Mridula Pore, Co-Founder of Peppy, said: “The pandemic has shown us that employers can’t just talk about supporting their employees’ health and wellbeing anymore, they have to take action. More and more leading businesses are turning to us to provide the support their people really need – not a one-size-fits all solution, but support that is trustworthy, personalized, and delivered by experts. We’re still at the surface of what is possible for Peppy.”

Susan Lin, Investor at Felix Capital, said: “Since Felix started, ‘aspiration for a better life’ has been a core theme and we believe in the strong opportunity for digital health and wellness solutions to improve this. Peppy is at the forefront of three huge market trends and we believe is positioned to become a category-defining brand. First, massive growth in targeted employee benefits, driven by increasing awareness of the importance these have in boosting morale, productivity, and retention. Second, demand for much more convenient ways to access healthcare, which has been further accelerated by COVID-19. And finally, a need for much more personalized solutions, especially in critical life stages such as menopause and early parenthood.”

Speaking to TechCrunch, Pore expanded on the problem: “Today, people’s alternative is to go to their GP/MP. They may be lucky, have a GP who knows a lot about the issues to offer the support the patient needs. We know that a lot of women aren’t getting the support they need, they suffer, they struggle, they’re embarrassed to talk to their manager about what’s going on. They muddle through and they’re worried about being fired because for ‘women’s problems’. Some women quit. All the surveys suggest that people either switch their working arrangements, make different decisions or quit. It’s a big headache for employers, and we know the same thing happens for new parents.”

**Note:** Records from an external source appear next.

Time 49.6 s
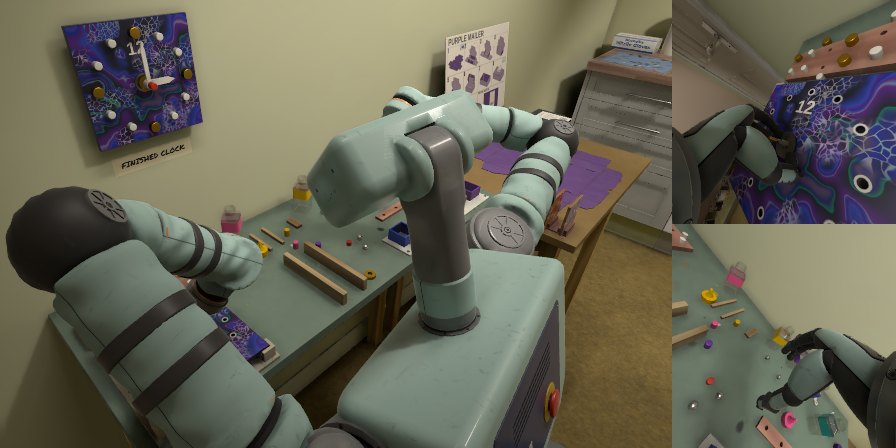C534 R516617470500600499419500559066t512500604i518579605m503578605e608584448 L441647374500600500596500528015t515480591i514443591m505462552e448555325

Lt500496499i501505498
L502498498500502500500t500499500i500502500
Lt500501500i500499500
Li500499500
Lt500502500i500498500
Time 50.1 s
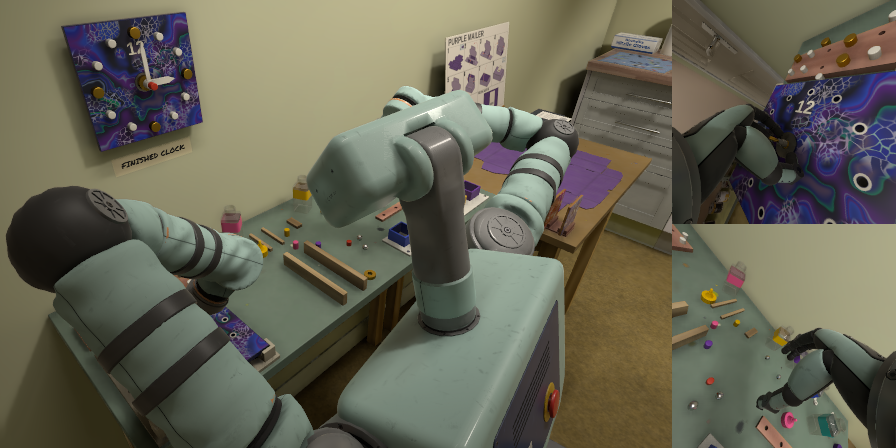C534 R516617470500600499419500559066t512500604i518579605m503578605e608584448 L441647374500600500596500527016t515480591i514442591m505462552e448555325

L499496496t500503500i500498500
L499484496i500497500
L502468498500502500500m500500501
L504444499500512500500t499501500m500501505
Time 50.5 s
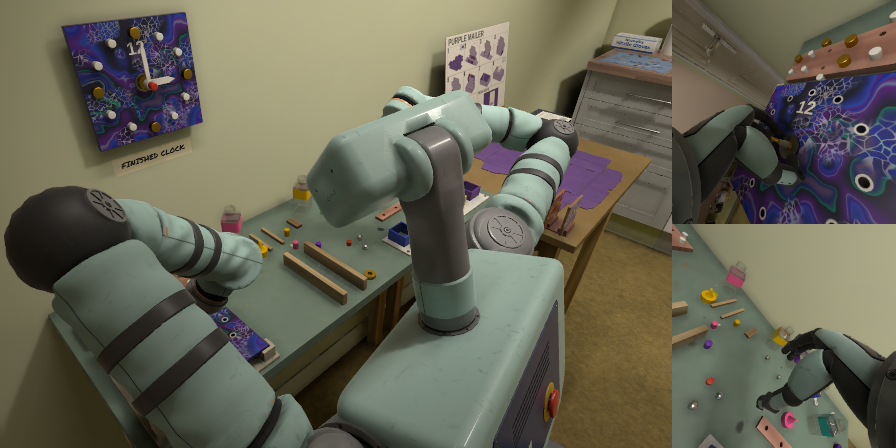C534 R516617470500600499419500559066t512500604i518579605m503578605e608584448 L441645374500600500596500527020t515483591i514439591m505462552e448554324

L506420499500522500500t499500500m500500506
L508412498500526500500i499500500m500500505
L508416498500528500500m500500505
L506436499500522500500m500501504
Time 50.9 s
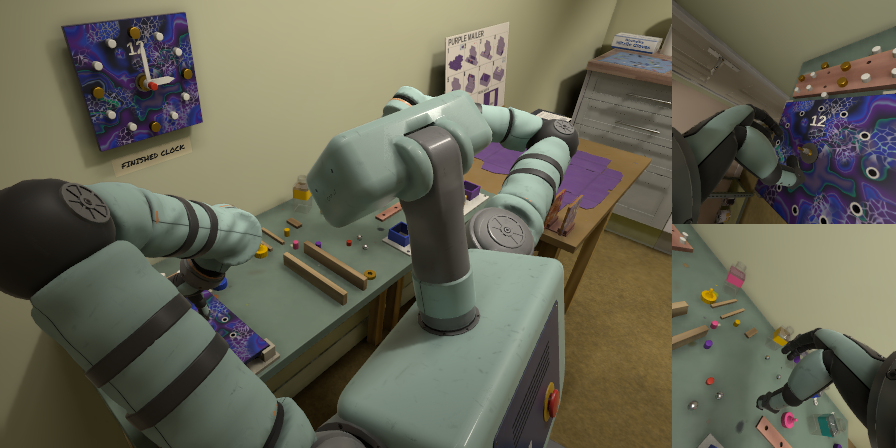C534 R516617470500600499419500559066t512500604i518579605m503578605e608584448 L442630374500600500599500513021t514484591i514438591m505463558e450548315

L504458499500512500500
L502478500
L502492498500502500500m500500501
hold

She added: “We’ve seen a real tidal change, especially in the last two years and I think COVID has massively accelerated companies putting menopause policy into line manager training. But none of those really address what the individual needs are because ultimately they still go to their GP and they’re back at square one. And so what we’re doing with Pepe is giving them access to our nurses and counselors on our programs, so they can get informed, educated on what their options are, medical and nonmedical, have the information they need to be able to go and seek out the right options for them, try them and they get that support over months, because we know that it will go up and down over time and you know everyone’s health journey evolves.”

She told me that the tech solution means Peppy allows people to connect to human experts “through the way that suits them in a personalized way and convenience so they can get child support, they can get video consultations, they’ll get content that’s tailored for them, they can join in live sessions on topics that are relevant for them. That can be anything from the basics of menopause, to your sex life. You can do it on your own time, in short bursts, or if you need it, for a 45-minute phone consultation.”